The U.S. Attorney’s Office in Seattle has not contacted banks regarding medical-marijuana accounts, said Emily Langlie, spokeswoman for Seattle-based U.S. Attorney Jenny Durkan.
The Cole memo sent a chill through the banking industry, said Sam Kamin, a University of Denver law professor who has written about marijuana regulation. “It’s a great threat because it allows the federal government to do what it wants without using scarce resources.”
Months after the Cole memo, Colorado Springs State Bank, which marketed itself to Colorado’s huge medical-marijuana industry, closed an estimated 300 accounts.
Lance Ott, executive director of Guardian Data Systems, a Vancouver-based financial consulting firm, said he knows of no financial institution in Washington that openly banks the industry. Most of the major credit-card processors, as well as PayPal, also refuse medical-marijuana accounts.
“That doesn’t mean there aren’t people who don’t have a friend willing to work with them. A lot of it is behind the scenes,” said Ott. “The banks need to show liquidity on the balance sheets.”
Doing taxes with
“room full of attorneys”
Squeezed between federal regulators, reluctant banks and an ambitious industry, some medical-marijuana operators have looked into forming their own bank. Chrysler, of Conscious Care Cooperative, said he and business partner Trek Hollnagel investigated starting a credit union last year, but opted not to.

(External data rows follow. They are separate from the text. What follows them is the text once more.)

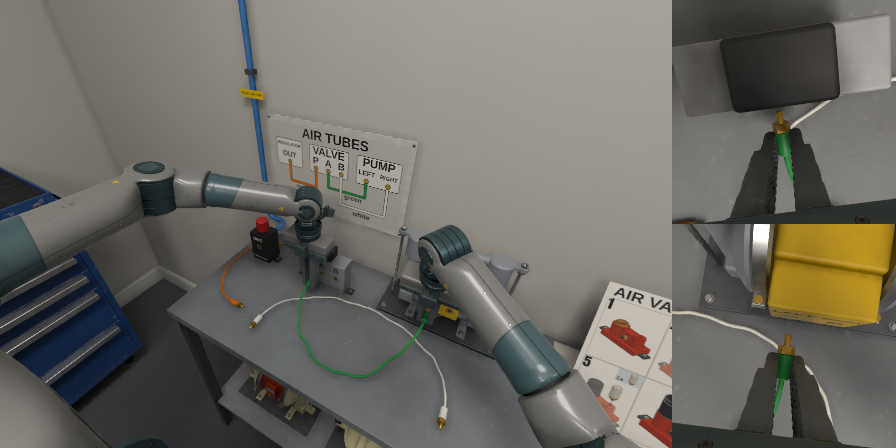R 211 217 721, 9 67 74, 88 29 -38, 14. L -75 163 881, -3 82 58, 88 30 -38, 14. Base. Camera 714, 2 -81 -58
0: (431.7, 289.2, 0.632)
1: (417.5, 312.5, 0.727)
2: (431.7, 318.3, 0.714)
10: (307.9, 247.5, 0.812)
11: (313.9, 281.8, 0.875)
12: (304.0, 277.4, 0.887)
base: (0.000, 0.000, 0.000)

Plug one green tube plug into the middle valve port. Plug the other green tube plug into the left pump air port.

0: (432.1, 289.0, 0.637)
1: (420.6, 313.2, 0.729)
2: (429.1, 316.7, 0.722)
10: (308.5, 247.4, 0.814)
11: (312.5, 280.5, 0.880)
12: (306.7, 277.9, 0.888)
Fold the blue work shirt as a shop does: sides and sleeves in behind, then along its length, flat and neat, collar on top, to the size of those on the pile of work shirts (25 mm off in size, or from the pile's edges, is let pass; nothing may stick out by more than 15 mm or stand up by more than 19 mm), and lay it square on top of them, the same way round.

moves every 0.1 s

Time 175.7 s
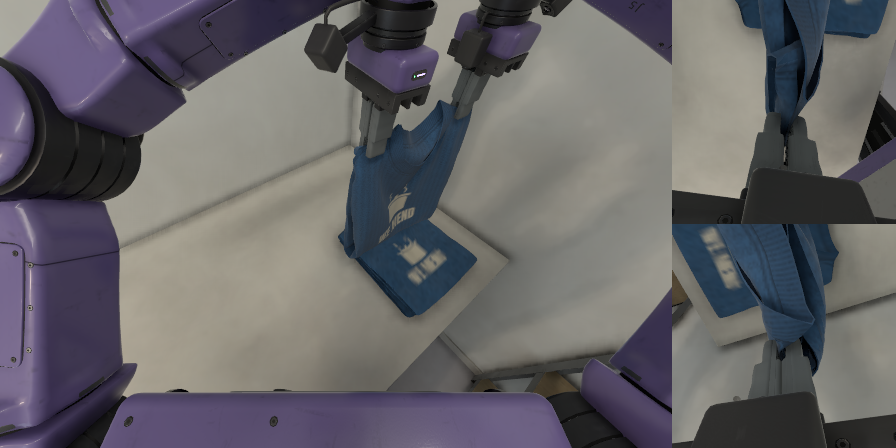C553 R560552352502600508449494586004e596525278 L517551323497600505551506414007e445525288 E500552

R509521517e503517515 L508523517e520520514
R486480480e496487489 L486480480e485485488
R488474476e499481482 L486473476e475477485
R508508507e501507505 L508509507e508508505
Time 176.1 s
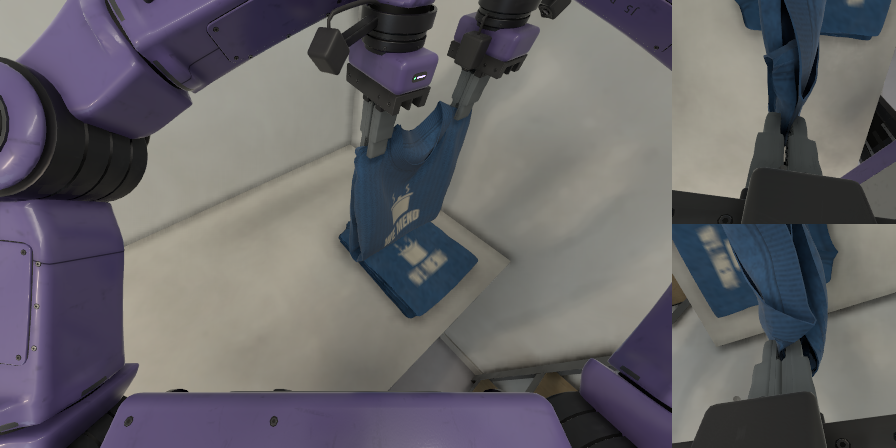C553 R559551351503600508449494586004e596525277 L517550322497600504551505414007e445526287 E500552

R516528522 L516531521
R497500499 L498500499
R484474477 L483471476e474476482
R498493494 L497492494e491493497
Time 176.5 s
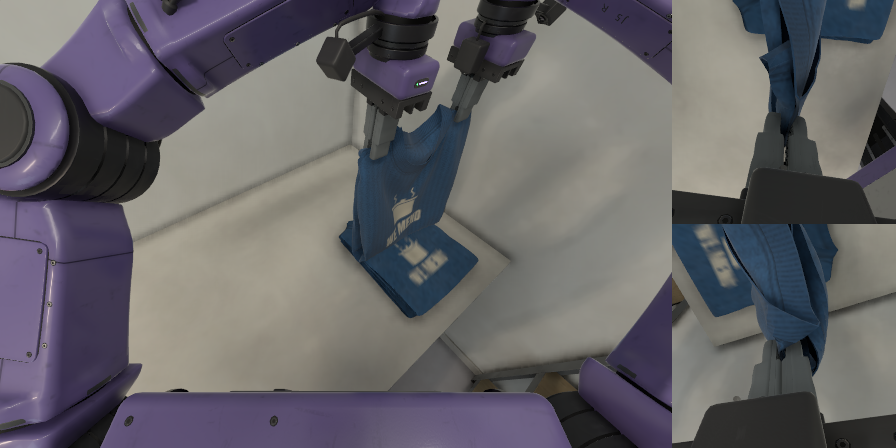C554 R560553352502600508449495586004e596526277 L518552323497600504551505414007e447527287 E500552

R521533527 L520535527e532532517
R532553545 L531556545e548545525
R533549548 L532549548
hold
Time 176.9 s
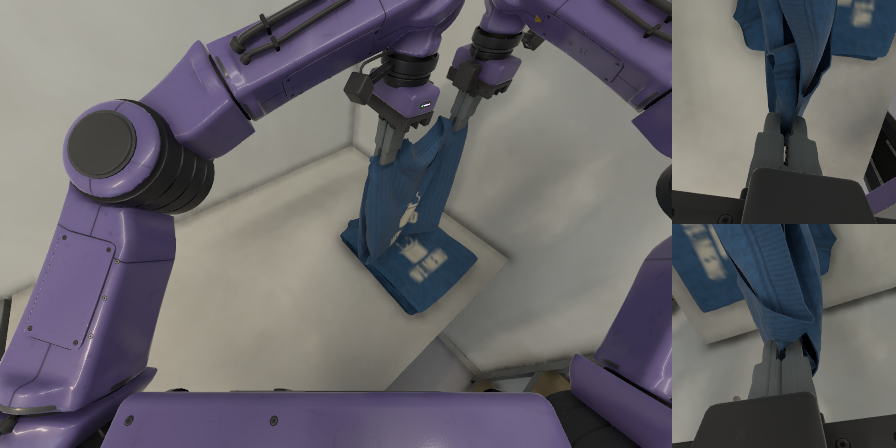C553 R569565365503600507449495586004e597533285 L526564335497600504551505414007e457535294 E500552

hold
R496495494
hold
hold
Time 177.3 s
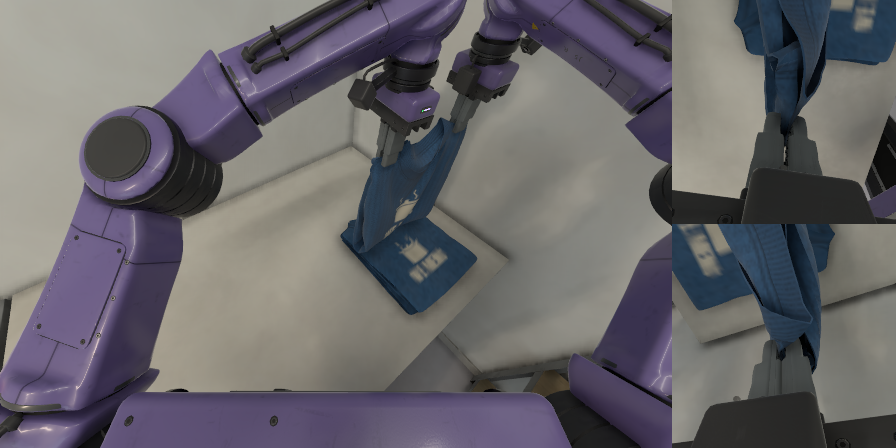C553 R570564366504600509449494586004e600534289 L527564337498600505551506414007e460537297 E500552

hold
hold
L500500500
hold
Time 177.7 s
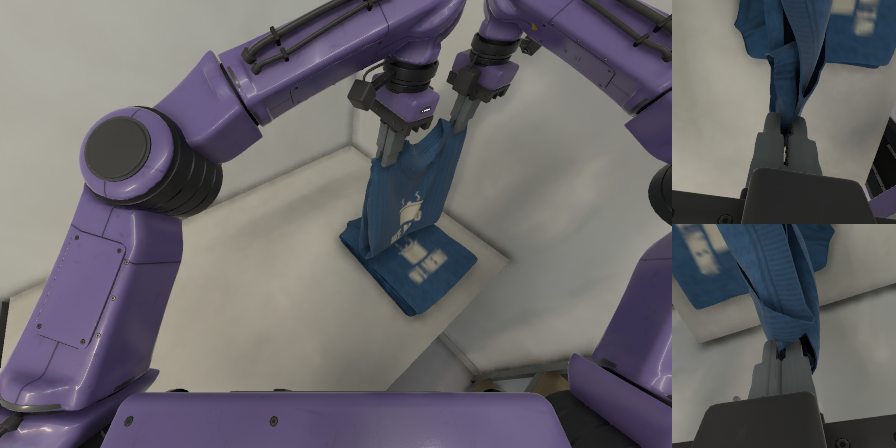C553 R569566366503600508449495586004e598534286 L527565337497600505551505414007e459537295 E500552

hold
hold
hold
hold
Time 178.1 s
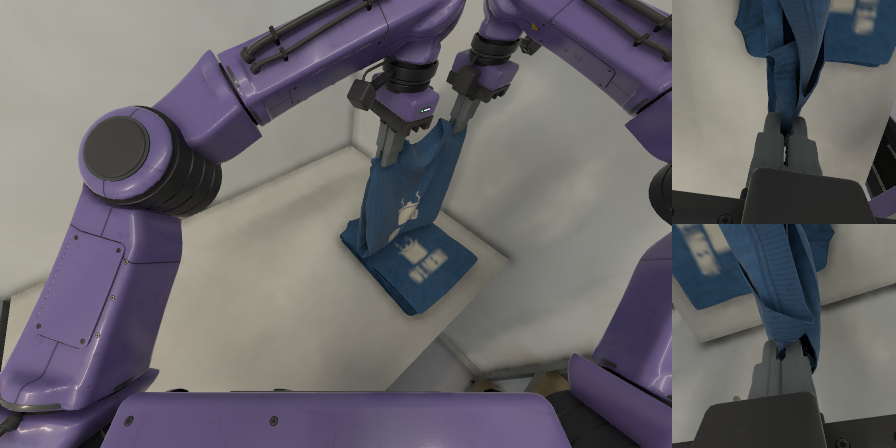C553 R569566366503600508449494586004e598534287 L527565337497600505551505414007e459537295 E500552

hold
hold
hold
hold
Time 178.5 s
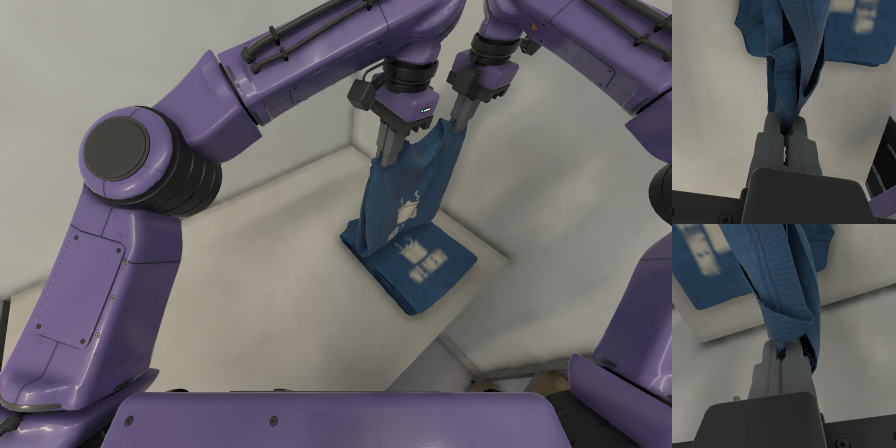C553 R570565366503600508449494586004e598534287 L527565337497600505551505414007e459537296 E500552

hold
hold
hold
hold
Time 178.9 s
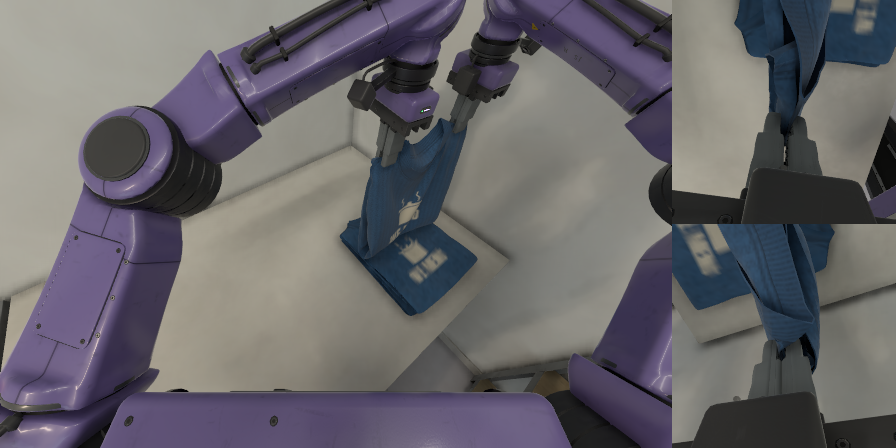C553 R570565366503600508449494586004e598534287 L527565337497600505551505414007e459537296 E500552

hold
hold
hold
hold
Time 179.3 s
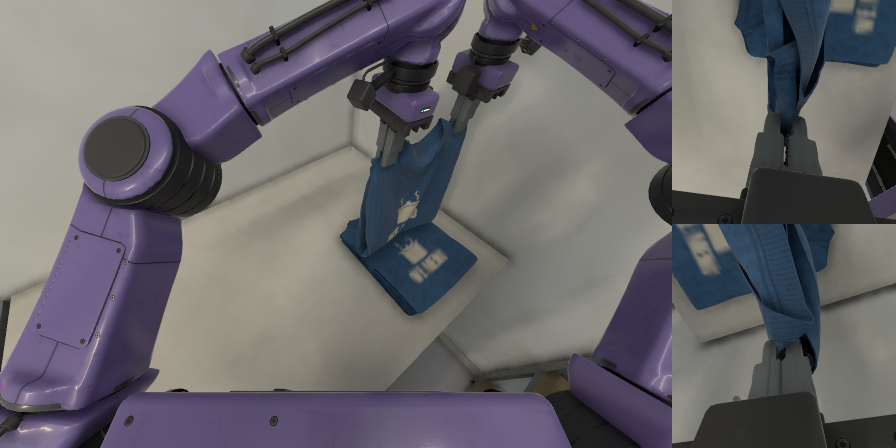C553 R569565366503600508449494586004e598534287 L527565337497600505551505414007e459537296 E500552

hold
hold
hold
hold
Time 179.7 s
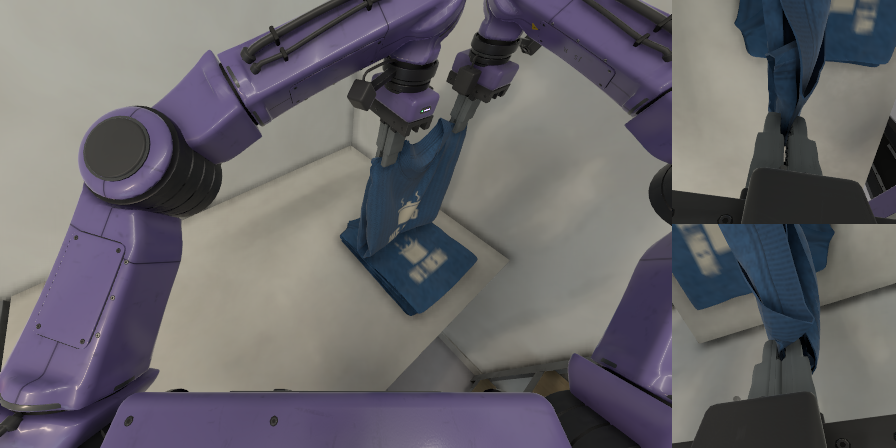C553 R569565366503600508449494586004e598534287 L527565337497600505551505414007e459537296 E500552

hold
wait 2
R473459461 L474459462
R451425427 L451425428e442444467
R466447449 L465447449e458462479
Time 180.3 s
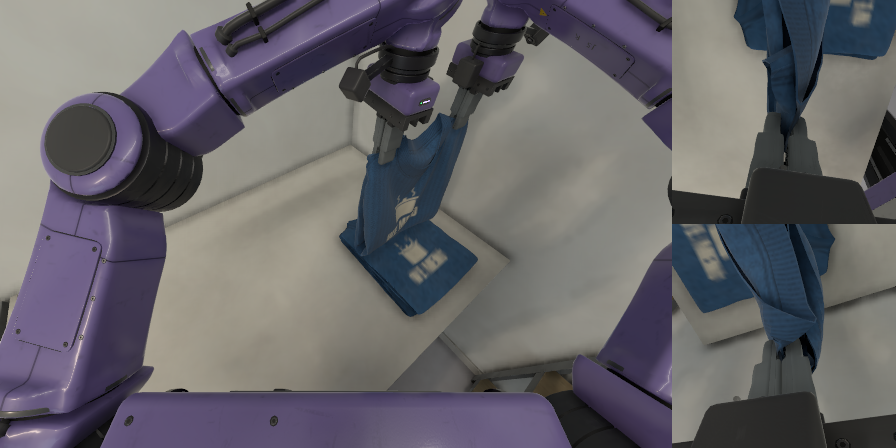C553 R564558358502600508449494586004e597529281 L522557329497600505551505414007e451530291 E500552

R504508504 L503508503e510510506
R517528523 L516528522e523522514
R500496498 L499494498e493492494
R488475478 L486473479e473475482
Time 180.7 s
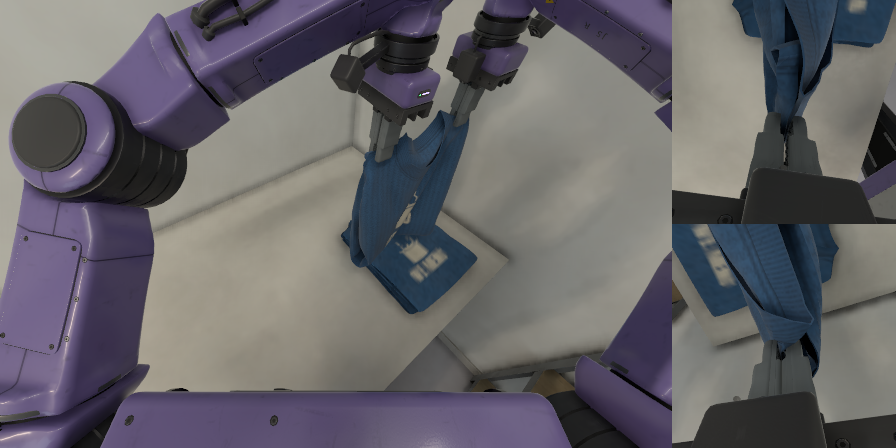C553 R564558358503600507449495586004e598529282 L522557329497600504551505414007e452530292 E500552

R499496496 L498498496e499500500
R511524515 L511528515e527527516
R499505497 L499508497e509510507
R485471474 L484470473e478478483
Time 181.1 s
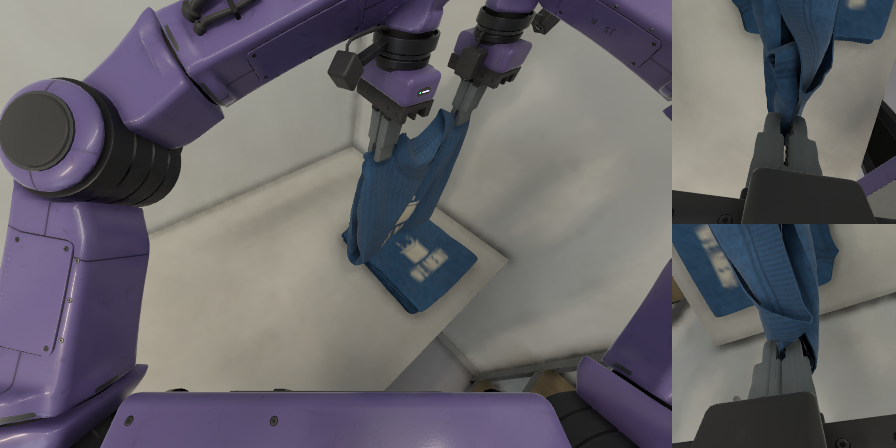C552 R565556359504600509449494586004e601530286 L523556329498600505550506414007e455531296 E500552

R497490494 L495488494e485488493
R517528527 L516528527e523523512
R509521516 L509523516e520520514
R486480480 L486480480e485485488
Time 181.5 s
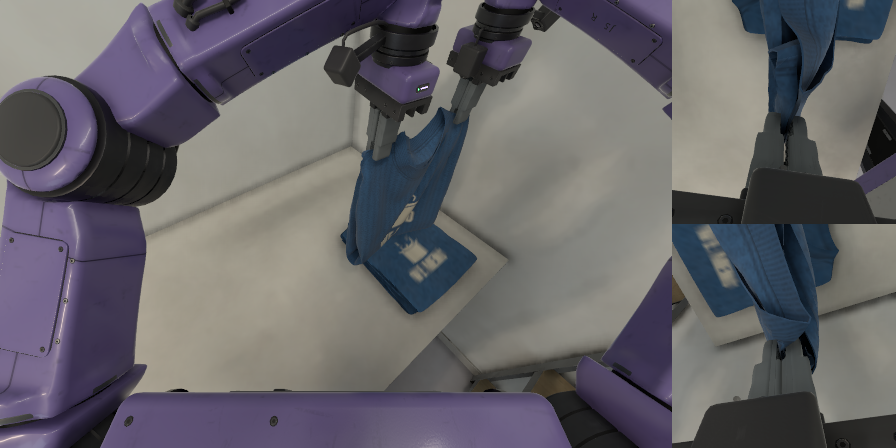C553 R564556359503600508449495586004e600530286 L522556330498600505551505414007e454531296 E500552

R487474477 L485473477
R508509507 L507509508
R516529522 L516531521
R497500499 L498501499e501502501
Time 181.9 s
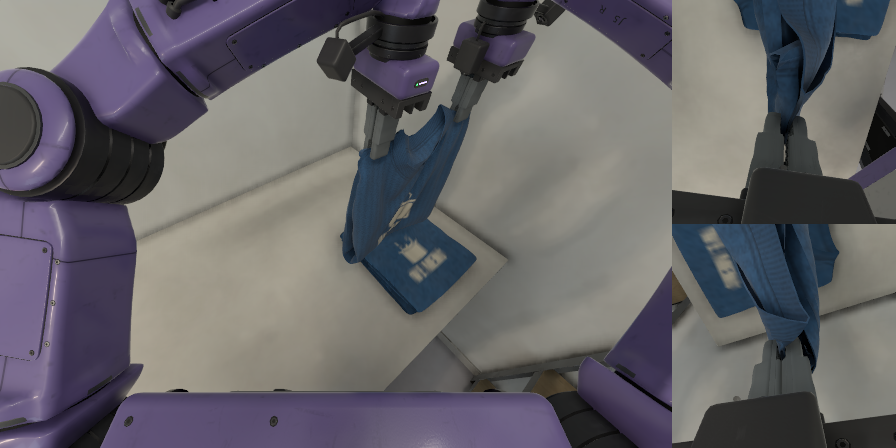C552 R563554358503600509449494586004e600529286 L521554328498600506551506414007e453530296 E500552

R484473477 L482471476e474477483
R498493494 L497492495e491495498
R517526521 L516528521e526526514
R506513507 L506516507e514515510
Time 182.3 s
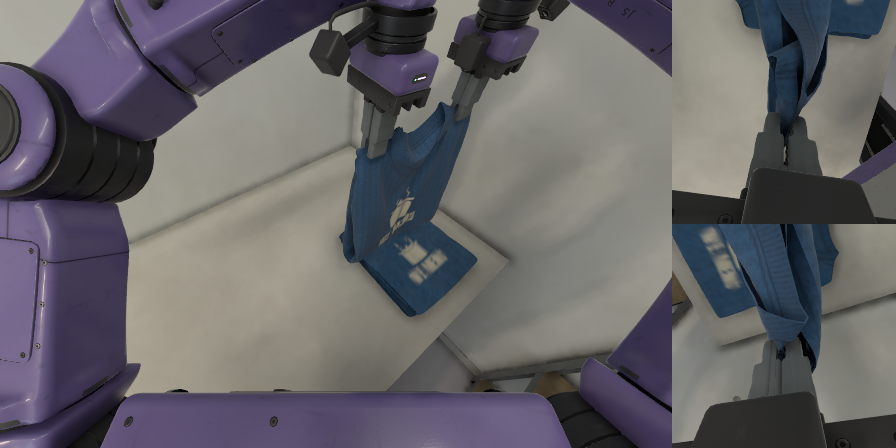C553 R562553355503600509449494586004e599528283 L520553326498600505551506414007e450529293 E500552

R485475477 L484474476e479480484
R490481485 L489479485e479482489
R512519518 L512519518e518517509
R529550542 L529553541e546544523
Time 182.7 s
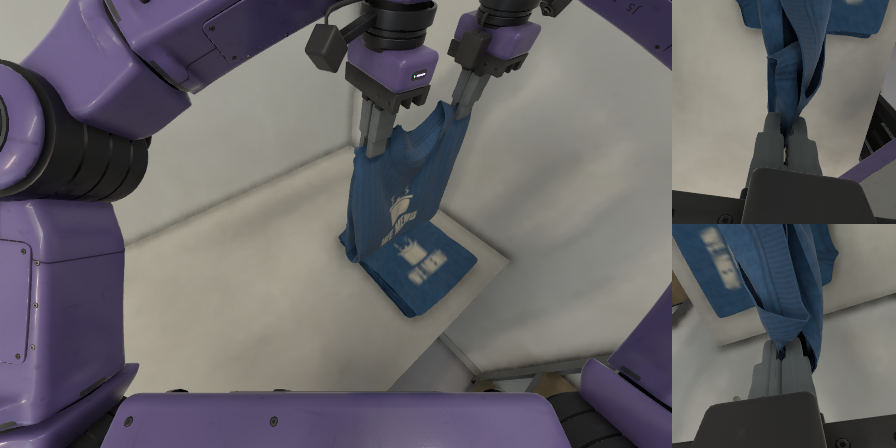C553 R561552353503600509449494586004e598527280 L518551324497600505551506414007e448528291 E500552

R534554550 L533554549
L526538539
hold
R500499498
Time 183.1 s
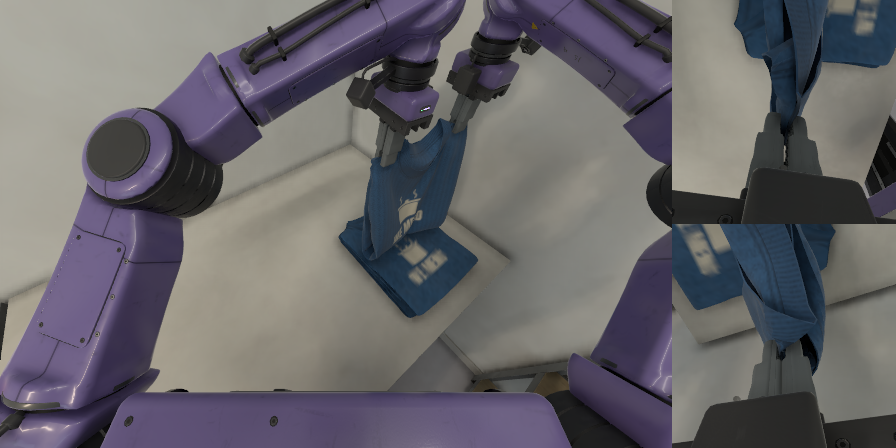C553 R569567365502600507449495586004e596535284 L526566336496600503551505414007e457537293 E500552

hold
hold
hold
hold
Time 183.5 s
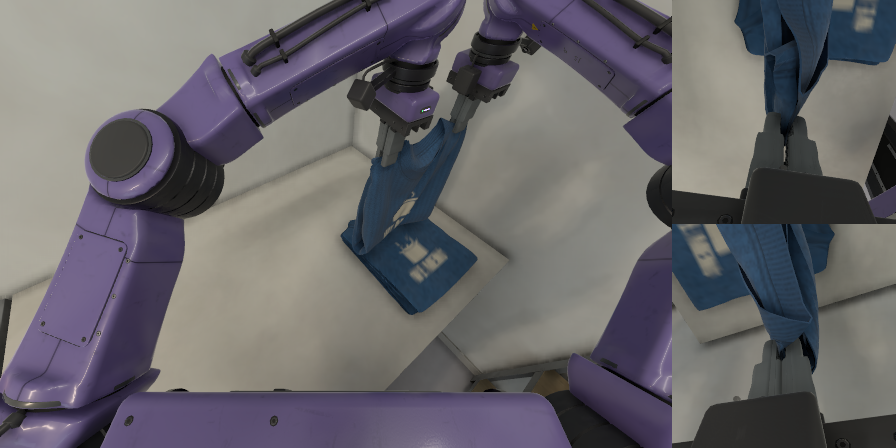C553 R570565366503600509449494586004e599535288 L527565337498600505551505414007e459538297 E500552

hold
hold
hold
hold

Colorado lawmakers this year debated launching a credit union as well, but the plan died, in part out of fear of a federal backlash.
In Congress, several lawmakers, including Rep. Barney Frank, D-Mass., introduced bills to ease banking access and to amend an IRS provision that restricts business deductions for medical-marijuana operations.
A campaign to change the tax law, run in part out of Seattle, started when an Oakland, Calif., dispensary, Harborside Health Services, was hit with a $2.5 million bill in October for back taxes. That bill hinged on an interpretation of IRS section 280e, which prohibits business deductions for drug traffickers.
The Harborside audit has reverberated through the industry. The director of one Seattle dispensary, speaking anonymously for fear of drawing federal attention, said he prepared his 2012 taxes with “a room full of attorneys.”
“They’re really making it very difficult to try to do business,” said Oscar Velasco-Schmitz, an ex-Microsoft software engineer who runs medical-marijuana Dockside Cooperative in Fremont. “It’s trying to run a business with a handicap, a government-imposed handicap. These are growing pains.”
He, like Chrysler, declined to name their current bank. After going through five bank accounts, Chrysler said, “Best not to say.”